Update after rebuttal:
The authors have clarified the downstream benefits of their algorithm, the impact of graph properties on its effectiveness, and performance with a non-uniform target measure. I'm satisfied with the responses and have raised my score.
给作者的问题
- Can you demonstrate downstream benefits from improved efficiency of graph sampling in ML algorithms?
- How do the gains provided by your scheme depend on the properties of the graph? What properties of the graph govern the size of the gains? (I appreciate that this is a big one…) Also, how do the gains depend on the target measure?
论据与证据
The claims are supported by theoretical and empirical evidence. See below.
方法与评估标准
The authors compare a variety of MCMC algorithms against their new “history-driven target” (HDT) counterparts, and consistently find faster convergence to a uniform target distribution. They consider facebook (N=4039) and p2p-Gnutella04 (N=10876), with a few more graphs in the appendix. They also compare to SRRW for fixed computational budget.
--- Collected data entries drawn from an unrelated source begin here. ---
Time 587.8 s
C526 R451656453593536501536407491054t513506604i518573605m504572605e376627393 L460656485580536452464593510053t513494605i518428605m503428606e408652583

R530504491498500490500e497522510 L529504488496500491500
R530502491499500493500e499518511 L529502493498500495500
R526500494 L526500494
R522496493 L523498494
Whilst this convincingly backs up their core claims, I wonder if the authors could have tried some more ambitious applications of graph-based MCMC to show real-world advantages of HDT over existing methods – i.e. faster convergence to the target distribution actually unlocking better performance in things directly relevant to ML practitioners.
理论论述
The authors prove that their HDT framework converges almost surely to the original target distribution and achieves variance reduction compared to the base sampler in the CLT. They show further variance reduction relative to SRRW that depends on the average neighborhood size. I did not check the proofs in detail, but all theoretical proofs seem reasonable.
实验设计与分析
See above. The experiments do indeed back up the authors’ central claims, but they do not convincingly demonstrate downstream benefits for ML or scaling to very large graphs. Only a limited number of graphs are considered (2 in the main body, and a few more in the appendix – by my count, 2). Do all experiments take a uniform target distribution? If so, this also seems restrictive.
补充材料
The supplementary material provides proofs of all theoretical claims and extra details about the graph sampling experiments. I didn’t go through it in detail, but both parts seem reasonable.
与现有文献的关系
Improving MCMC graph sampling algorithms to encourage efficient exploration is a storied line of work – e.g. Metropolis Hastings with delayed rejection reduces repeated rejections (Green & Mira, 2001), and multiple-try Metropolis proposes multiple candidates at each step and picks one based on their weights (Liu et al., 2000; Pandolfi et al., 2010). The authors’ method can be used to enhance each of these variants by introducing a history-dependent target distribution, as demonstrated in Fig. 2. It provides a computationally cheaper alternative to SRRWs, introduced by Doshi et al. in 2023.
遗漏的重要参考文献
The references seem reasonable.
其他优缺点
Strengths:
- Clear presentation of a novel idea (history-driven targets), capable of enhancing a range of previous graph-based MCMC samplers using information about walker history
- Impressive theoretical contributions
- Central claims of more efficient graph sampling are backed up by Figs 2 and 3
- LRU caching scheme seems reasonable to further reduce computational cost
Weaknesses:
- Limited number of graphs considered, and limited evidence of benefits for downstream ML tasks (though I don’t doubt that they exist)
其他意见或建议
N/A
Q1. Downstream benefits in ML algorithms
Our HDT framework enables more efficient sampling of large or complex graphs for arbitrary target measures, reducing estimator variance and cost. Key impacts include:
- Estimating Global Properties of Large-Scale Graphs: In social networks, e-commerce systems, recommender systems and other domains, practitioners need to estimate graph size, node degree distribution, vertex label distribution [Xie et al. 2023]. These applications include detecting bot populations, identifying high-value user segments or scarce features [Nakajima et al. 2023], and gradient of local loss for token algorithms in distributed optimizations [Sun et al. 2018, Even 2023], especially with limited graph access. However, a standard random walk can be slow to discover underrepresented regions or rare features, forcing more samples to achieve acceptable levels of accuracy.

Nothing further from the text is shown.